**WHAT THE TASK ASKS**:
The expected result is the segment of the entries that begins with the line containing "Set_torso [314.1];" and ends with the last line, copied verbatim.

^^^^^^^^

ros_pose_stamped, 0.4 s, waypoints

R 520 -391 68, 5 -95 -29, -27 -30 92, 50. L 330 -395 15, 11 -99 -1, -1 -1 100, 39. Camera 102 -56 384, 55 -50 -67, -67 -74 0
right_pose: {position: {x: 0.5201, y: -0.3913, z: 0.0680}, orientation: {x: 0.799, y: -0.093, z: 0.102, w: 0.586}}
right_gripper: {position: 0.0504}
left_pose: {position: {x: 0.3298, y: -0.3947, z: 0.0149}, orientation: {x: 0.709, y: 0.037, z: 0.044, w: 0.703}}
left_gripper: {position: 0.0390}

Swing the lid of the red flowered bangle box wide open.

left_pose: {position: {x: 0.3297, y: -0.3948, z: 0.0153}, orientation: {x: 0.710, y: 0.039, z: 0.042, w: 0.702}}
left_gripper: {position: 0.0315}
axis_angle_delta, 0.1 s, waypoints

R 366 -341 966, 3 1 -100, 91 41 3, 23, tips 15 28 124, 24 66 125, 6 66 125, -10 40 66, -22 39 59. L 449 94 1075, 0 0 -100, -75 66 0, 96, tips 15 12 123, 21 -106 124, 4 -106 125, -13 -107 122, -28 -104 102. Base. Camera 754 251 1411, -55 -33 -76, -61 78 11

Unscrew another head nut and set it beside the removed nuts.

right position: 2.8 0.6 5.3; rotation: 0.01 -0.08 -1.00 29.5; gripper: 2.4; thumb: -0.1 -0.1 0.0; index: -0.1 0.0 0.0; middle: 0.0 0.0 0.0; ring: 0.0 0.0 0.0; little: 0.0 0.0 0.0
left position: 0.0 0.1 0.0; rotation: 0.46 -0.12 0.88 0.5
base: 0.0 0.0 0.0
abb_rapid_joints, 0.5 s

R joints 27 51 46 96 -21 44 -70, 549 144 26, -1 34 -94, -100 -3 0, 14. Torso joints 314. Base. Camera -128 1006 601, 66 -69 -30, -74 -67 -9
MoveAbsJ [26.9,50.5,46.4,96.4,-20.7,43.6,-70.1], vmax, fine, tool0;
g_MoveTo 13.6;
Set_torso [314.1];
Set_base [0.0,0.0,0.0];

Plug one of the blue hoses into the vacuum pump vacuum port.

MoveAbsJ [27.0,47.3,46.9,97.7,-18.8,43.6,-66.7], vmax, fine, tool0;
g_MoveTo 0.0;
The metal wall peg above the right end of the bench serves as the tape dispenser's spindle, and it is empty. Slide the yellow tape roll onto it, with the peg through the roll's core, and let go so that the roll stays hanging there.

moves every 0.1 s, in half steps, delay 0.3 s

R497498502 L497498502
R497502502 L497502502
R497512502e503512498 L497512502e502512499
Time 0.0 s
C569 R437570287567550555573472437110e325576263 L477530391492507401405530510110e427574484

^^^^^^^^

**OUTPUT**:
Set_torso [314.1];
Set_base [0.0,0.0,0.0];

Plug one of the blue hoses into the vacuum pump vacuum port.

MoveAbsJ [27.0,47.3,46.9,97.7,-18.8,43.6,-66.7], vmax, fine, tool0;
g_MoveTo 0.0;
The metal wall peg above the right end of the bench serves as the tape dispenser's spindle, and it is empty. Slide the yellow tape roll onto it, with the peg through the roll's core, and let go so that the roll stays hanging there.

moves every 0.1 s, in half steps, delay 0.3 s

R497498502 L497498502
R497502502 L497502502
R497512502e503512498 L497512502e502512499
Time 0.0 s
C569 R437570287567550555573472437110e325576263 L477530391492507401405530510110e427574484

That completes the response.